Last Updated: Wed Feb 08, 2012 14:00 pm (KSA) 11:00 am (GMT)

Yemen’s Saleh to return from U.S. to ‘attend and supervise vote’

Yemen’s President Ali Abdullah Saleh flew to the United States last month to undergo medical treatment for wounds inflicted during an assassination attempt last year.(Reuters)
Yemen’s President Ali Abdullah Saleh flew to the United States last month to undergo medical treatment for wounds inflicted during an assassination attempt last year.(Reuters)

Yemen’s President Ali Abdullah Saleh, in New York for medical treatment after agreeing to step down following months of protests, will return to vote in presidential polls, a member of his party and state media said Wednesday.
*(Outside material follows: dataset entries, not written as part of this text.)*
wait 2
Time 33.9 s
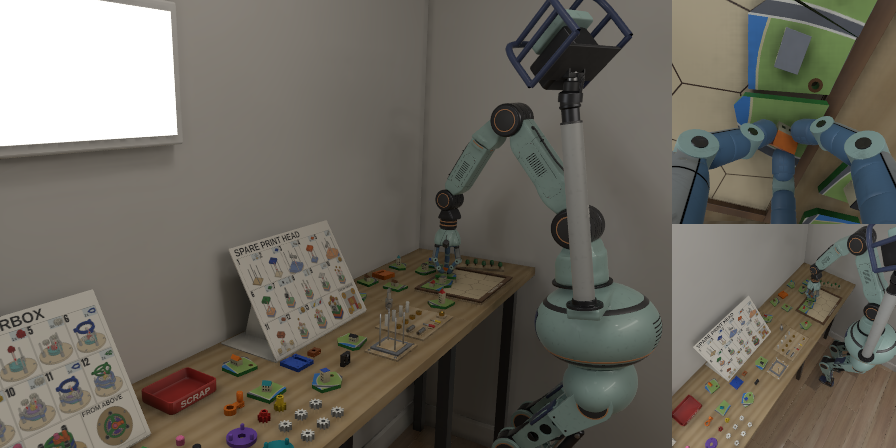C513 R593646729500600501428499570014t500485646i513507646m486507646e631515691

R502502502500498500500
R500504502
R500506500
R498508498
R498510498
“He will return and the General People’s Congress party wants him back to attend and supervise the elections, and to peacefully hand power over,” Abdo al-Janadi, a member of Saleh’s GPC party, told reporters.

State news agency Saba reported on Tuesday that Saleh had told visitors he would “participate” in the on February 21, in which Vice President Abdrabuh Mansur Hadi is the sole candidate.
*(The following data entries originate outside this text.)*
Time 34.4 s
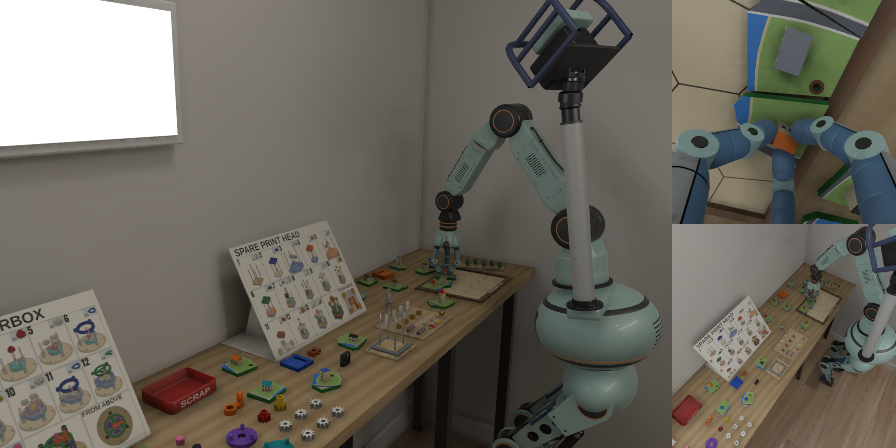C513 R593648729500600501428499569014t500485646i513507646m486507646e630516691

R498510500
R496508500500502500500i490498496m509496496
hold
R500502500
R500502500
Saleh has repeatedly voiced plans to return to Yemen, but his intention to do so before the vote will raise doubts about his commitment to leave office in line with a Gulf-brokered deal to end a year of political upheaval in the impoverished state.

He remains honorary president until Hadi is elected.
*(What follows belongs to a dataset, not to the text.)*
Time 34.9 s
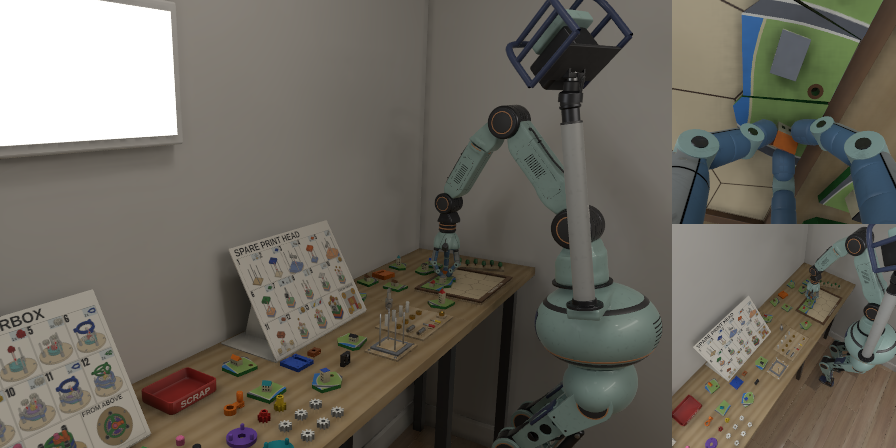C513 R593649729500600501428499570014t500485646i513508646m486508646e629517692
U.S. officials had said Saleh would not return to Yemen until after the referendum-like election, stipulated by the Gulf plan to confirm Hadi as a president for a two-year term.

However the election has already run into problems. Both southern separatists and rebels in the north have said they will boycott it.

Hadi said on Tuesday he would open dialogue with both groups.

“We are determined to overcome our crisis through dialogue and logic, not weapons,” he said in a speech to mark the launch of his election campaign. “This is for the sake of rebuilding a Yemen free of terrorism and corruption.”

Washington fears that a low voter turnout could dent the legitimacy of Hadi, the man it is counting on to steer Yemen away from civil war during a interim period.

Even if the election goes smoothly, Yemen faces a daunting list of security challenges, not least a regional wing of al-Qaeda, which has exploited weak central government control to seize territory in the country’s south.